Был январь месяц, но Валет бродил в тот год по городу, ошалевший и взбудораженный, будто давным–давно уже пришла весна.

В гимназию ходить перестал. Мотался, как пьяный, из конца в конец Питера, сжимал потной ладонью ручку револьвера в кармане: «Погодите! Дайте только срок!» — жалкий, страшный мелкозубый звереныш, готовый вцепиться в любого–всякого…

Однажды в горячечном своем состоянии Валет оказался черт те где, почти на окраине. Потом хотел, а не мог вспомнить. Сам дьявол, наверное, завел его, не иначе, в путаницу этих заунывных улочек, застроенных кривобокими нищими домами. Ни деревца, он помнит, там не было. Только эти домишки, тощий дымок из труб, слежавшийся серый снег и — небо, как нестираная простыня, начинавшаяся от самой земли.

На одной из таких улочек он и увидел бакалейную лавчонку. Едва увидел, вспомнил, что с утра ничего не ел.

Две ступеньки вели вниз. Воняло керосином. Воняло селедкой.

В лавке никого не было. Но едва он спустился, за прилавком открылась дверца, и выглянул мужичонка в несвежем фартуке.
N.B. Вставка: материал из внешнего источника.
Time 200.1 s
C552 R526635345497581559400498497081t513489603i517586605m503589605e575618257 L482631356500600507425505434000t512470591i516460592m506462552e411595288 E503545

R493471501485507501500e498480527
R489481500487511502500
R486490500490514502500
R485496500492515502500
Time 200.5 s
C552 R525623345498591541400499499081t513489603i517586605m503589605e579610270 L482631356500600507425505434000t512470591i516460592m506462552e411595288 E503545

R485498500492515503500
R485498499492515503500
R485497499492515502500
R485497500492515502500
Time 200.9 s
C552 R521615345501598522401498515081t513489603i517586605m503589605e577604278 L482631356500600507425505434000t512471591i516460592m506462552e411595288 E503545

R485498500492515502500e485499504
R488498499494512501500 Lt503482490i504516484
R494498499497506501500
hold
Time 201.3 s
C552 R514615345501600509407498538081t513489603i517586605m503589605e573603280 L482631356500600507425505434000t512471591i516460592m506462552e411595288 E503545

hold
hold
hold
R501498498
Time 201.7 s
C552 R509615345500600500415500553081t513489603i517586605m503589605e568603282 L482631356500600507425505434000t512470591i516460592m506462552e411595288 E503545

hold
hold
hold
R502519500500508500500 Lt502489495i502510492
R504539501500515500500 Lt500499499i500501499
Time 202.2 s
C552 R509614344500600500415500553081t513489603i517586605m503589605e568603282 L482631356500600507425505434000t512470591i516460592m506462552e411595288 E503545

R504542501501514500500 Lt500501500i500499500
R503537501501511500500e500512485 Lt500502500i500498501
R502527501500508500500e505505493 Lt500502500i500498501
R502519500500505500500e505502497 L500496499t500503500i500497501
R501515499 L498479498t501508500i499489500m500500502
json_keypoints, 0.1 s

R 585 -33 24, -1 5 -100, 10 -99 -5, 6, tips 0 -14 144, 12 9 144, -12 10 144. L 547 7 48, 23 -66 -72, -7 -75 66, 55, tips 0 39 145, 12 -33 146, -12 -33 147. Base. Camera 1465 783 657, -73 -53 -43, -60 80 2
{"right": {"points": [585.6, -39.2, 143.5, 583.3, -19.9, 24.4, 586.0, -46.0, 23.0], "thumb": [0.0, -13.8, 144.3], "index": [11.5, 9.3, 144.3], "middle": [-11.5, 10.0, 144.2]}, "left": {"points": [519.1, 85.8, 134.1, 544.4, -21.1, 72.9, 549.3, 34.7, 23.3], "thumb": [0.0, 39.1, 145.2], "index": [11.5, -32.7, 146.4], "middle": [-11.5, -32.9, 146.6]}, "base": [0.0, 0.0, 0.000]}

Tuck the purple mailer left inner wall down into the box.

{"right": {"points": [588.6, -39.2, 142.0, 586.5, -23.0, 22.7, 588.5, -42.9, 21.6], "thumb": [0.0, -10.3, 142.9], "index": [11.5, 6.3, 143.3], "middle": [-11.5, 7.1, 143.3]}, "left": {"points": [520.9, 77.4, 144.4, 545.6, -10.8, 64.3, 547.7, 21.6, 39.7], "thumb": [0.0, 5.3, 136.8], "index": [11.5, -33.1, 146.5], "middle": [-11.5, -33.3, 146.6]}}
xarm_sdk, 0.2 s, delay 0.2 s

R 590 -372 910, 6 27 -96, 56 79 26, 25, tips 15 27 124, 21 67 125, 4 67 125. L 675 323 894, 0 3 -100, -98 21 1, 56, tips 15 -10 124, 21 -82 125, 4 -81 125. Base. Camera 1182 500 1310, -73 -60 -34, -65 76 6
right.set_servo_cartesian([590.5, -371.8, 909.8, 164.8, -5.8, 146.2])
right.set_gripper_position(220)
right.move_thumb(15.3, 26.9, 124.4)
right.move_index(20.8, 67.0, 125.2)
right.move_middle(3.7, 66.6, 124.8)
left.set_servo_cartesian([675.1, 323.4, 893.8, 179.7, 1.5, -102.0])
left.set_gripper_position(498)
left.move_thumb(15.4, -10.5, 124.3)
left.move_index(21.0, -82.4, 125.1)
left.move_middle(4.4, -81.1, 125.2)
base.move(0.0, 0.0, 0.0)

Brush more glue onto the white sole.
— Чего–с изволите, господин гимназист?

— Булку там какую–нибудь… — грубо сказал Валет. — Колбасы, что ли, вон той, полфунта.

Бросил на прилавок единственный свой пятиалтынный. Тот самый ненавистный, жалкий, оскорбляющий пятиалтынный, который дает ему отец на гимназические завтраки и «протчее».

Лавочник выдернул ящик из прилавка и пренебрежительным жестом смахнул туда монетку. Может быть, даже и ухмыльнулся при этом, тонко показывая, что уж кто–кто, а он–то знает природу этих денег.

У Валета вдруг тонко и зло зазвенело в ушах от бешенства. Дальше все делал словно бы и не он.

— Ну–ка… — он шагнул за прилавок, дергая из кармана револьвер. — Ну–ка, ты! Видишь? — и ткнул в сторону бакалейщика дулом.

Рукой, свободной от оружия, вытянул ящик и стал не глядя выгребать оттуда какие–то бумажки. Зазвенели, падая на каменный пол, монеты.

Лавочник стоял, обомлев.

— Э! Э! Э! — наконец завопил он, протестуя, и бросился на Валета.

Тот ударил его, как ударил бы кулаком, — дулом в зубы. Лавочник схватился за рот и отскочил.